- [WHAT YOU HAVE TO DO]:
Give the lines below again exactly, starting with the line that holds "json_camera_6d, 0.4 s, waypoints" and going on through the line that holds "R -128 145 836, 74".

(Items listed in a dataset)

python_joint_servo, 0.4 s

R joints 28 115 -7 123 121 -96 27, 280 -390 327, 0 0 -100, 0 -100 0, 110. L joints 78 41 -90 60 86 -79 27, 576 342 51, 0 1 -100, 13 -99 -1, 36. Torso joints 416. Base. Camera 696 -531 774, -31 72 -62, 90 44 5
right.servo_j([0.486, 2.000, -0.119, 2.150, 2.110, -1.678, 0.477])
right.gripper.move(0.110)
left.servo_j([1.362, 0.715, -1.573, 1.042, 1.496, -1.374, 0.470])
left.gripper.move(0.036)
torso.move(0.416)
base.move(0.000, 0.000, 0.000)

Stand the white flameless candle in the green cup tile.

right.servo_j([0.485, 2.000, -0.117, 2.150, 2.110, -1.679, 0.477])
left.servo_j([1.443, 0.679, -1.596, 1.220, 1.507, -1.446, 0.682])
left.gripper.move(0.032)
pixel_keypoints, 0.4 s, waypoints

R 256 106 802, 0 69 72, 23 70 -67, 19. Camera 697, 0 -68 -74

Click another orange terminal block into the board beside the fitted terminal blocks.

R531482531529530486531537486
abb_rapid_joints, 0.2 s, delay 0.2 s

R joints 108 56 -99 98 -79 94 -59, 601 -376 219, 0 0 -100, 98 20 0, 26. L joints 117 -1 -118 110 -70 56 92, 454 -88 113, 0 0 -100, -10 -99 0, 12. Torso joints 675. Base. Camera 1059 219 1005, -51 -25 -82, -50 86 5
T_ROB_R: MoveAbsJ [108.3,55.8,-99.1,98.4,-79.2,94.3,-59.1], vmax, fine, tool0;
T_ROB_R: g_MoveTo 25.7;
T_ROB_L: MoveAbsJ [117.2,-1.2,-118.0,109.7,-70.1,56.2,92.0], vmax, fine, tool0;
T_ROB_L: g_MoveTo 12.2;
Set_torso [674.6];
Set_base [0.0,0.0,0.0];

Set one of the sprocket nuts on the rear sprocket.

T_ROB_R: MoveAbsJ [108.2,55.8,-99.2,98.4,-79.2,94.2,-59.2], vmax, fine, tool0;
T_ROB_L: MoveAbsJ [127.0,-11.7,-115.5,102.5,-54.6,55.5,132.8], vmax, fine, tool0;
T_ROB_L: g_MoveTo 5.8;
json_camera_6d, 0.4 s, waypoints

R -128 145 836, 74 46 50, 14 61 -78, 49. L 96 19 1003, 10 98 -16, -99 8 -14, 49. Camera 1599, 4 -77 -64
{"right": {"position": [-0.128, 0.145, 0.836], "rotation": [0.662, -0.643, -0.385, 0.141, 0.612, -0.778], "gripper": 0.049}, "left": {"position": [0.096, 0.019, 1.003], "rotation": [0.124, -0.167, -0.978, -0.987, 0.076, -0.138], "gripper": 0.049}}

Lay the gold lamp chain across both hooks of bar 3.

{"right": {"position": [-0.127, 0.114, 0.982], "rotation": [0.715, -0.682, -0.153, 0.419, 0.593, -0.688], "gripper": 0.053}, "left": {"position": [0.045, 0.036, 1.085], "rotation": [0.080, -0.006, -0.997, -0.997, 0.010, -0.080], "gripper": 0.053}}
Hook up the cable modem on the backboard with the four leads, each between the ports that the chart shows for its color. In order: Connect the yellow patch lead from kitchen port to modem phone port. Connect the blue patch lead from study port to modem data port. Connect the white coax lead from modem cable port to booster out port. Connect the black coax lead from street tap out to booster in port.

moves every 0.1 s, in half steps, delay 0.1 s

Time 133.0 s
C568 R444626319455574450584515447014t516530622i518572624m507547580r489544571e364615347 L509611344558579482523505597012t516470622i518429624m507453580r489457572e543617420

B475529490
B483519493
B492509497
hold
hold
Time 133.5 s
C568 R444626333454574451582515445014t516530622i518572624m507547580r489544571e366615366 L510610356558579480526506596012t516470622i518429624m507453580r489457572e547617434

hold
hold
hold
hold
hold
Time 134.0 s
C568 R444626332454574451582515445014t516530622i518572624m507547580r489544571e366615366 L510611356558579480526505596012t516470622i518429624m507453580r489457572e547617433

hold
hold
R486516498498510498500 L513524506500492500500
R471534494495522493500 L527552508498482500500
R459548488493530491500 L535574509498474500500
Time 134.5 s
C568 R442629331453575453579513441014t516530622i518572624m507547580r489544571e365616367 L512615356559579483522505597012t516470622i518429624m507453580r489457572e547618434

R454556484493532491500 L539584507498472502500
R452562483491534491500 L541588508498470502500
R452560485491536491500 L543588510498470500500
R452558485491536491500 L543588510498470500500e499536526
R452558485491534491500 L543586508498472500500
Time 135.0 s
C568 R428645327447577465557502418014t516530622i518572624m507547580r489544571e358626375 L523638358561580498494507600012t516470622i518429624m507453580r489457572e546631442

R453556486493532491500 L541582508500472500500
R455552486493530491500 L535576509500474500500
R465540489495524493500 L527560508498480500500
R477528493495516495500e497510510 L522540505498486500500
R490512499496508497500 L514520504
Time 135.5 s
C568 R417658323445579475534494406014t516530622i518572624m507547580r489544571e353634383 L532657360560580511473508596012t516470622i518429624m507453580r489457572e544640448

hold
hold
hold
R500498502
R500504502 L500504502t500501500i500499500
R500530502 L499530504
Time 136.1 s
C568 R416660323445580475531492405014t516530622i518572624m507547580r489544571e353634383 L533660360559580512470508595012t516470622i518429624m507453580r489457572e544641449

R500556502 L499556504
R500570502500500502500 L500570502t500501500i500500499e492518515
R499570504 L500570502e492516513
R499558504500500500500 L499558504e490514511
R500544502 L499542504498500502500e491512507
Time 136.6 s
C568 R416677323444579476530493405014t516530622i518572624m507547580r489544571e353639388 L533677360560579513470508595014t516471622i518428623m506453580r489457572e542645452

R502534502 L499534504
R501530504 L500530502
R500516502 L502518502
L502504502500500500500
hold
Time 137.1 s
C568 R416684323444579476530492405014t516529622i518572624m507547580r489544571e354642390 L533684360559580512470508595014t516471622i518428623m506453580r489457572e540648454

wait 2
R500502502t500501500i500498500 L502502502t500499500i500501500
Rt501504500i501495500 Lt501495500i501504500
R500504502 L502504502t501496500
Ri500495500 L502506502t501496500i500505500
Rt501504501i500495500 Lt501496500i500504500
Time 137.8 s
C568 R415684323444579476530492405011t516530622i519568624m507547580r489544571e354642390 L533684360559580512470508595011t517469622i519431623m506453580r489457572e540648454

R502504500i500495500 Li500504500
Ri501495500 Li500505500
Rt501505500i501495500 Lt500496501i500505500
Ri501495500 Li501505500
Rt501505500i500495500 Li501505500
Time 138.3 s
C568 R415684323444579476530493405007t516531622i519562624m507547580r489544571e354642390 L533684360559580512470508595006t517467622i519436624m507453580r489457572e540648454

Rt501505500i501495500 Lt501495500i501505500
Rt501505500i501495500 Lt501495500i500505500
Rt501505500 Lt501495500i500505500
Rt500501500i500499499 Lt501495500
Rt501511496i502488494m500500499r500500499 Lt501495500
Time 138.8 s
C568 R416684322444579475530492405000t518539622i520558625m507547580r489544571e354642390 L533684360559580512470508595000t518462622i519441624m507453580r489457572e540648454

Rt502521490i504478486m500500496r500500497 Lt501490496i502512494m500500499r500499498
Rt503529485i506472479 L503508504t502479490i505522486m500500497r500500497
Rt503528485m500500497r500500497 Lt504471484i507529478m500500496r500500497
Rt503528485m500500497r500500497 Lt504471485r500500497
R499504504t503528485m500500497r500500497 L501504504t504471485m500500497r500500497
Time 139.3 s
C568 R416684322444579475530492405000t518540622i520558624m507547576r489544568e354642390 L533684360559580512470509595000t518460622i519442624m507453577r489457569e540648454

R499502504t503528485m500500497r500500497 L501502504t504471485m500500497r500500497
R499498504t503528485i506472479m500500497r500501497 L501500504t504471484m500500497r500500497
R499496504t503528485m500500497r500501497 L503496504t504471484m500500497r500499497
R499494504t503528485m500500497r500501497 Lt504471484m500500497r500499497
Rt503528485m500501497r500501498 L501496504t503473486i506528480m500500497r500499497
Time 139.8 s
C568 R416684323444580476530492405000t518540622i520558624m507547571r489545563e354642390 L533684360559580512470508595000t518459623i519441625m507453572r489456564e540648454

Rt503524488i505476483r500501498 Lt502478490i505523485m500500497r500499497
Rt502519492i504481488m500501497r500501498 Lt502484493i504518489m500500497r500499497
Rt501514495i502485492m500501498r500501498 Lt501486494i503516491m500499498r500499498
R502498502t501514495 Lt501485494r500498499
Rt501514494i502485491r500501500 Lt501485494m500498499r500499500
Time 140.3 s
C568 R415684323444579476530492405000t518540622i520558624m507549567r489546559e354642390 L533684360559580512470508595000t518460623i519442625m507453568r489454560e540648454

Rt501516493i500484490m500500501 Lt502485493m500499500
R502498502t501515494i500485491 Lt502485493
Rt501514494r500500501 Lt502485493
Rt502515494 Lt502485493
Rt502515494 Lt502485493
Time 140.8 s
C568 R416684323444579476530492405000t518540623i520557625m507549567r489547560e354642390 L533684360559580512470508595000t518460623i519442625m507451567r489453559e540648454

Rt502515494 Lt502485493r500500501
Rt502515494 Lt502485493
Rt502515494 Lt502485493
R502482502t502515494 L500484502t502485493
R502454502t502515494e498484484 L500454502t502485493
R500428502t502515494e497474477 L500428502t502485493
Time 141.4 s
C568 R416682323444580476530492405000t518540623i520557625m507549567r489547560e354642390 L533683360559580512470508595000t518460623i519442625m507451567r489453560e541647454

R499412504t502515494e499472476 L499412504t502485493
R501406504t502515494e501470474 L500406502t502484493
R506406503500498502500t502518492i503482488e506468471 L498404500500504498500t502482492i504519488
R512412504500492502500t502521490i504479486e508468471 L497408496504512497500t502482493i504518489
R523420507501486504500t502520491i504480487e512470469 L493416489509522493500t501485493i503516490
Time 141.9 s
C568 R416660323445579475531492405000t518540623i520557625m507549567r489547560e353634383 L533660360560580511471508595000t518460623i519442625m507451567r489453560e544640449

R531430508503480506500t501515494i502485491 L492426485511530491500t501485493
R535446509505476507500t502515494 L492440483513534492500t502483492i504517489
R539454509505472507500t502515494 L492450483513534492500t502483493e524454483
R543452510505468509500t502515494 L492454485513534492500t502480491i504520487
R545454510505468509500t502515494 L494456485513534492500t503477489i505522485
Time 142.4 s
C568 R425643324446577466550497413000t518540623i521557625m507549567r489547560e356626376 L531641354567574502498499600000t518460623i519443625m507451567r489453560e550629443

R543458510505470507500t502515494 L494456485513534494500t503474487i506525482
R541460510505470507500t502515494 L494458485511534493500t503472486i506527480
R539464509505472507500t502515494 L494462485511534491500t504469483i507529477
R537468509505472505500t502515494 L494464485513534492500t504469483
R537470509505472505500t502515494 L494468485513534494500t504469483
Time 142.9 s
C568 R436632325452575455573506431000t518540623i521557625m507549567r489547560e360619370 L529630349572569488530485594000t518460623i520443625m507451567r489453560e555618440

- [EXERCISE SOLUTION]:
json_camera_6d, 0.4 s, waypoints

R -128 145 836, 74 46 50, 14 61 -78, 49. L 96 19 1003, 10 98 -16, -99 8 -14, 49. Camera 1599, 4 -77 -64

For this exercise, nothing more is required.